Articles by Adam Thierer

Adam ThiererAdam is a senior research fellow at the Mercatus Center at George Mason University. He previously served as President of the Progress & Freedom Foundation, Director of Telecom. Studies at the Cato Institute, and Fellow in Economic Policy at the Heritage Foundation.


Give us our drone-delivered beer!

That’s how the conversation got started between John Stossel and me on his show this week. I appeared on Stossel’s Fox Business TV show to discuss the many beneficial uses of private drones. The problem is that drones — which are more appropriately called unmanned aircraft systems — have an image problem. When we think about drones today, they often conjure up images of nefarious military machines dealing death and destruction from above in a far-off land. And certainly plenty of that happens today (far, far too much in my personal opinion, but that’s a rant best left for another day!).

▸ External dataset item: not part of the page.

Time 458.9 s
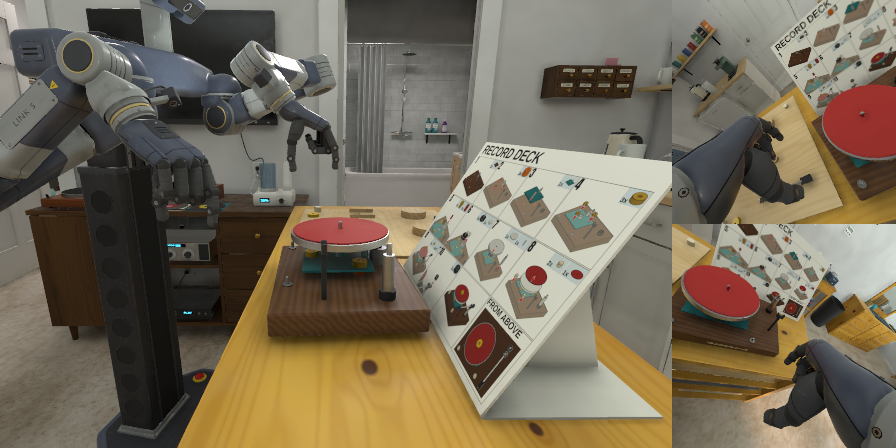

But any technology can be put to both good and bad uses, and drones are merely the latest in a long list of “dual-use technologies,” which have both military uses and peaceful private uses. Other examples of dual-use technologies include: automobiles, airplanes, ships, rockets and propulsion systems, chemicals, computers and electronic systems, lasers, sensors, and so on. Put simply, almost any technology that can be used to wage war can also be used to wage peace and commerce. And that’s equally true for drones, which come in many sizes and have many peaceful, non-military uses. Thus, it would be wrong to judge them based upon their early military history or how they are currently perceived. (After all, let’s not forget that the Internet’s early origins were militaristic in character, too!)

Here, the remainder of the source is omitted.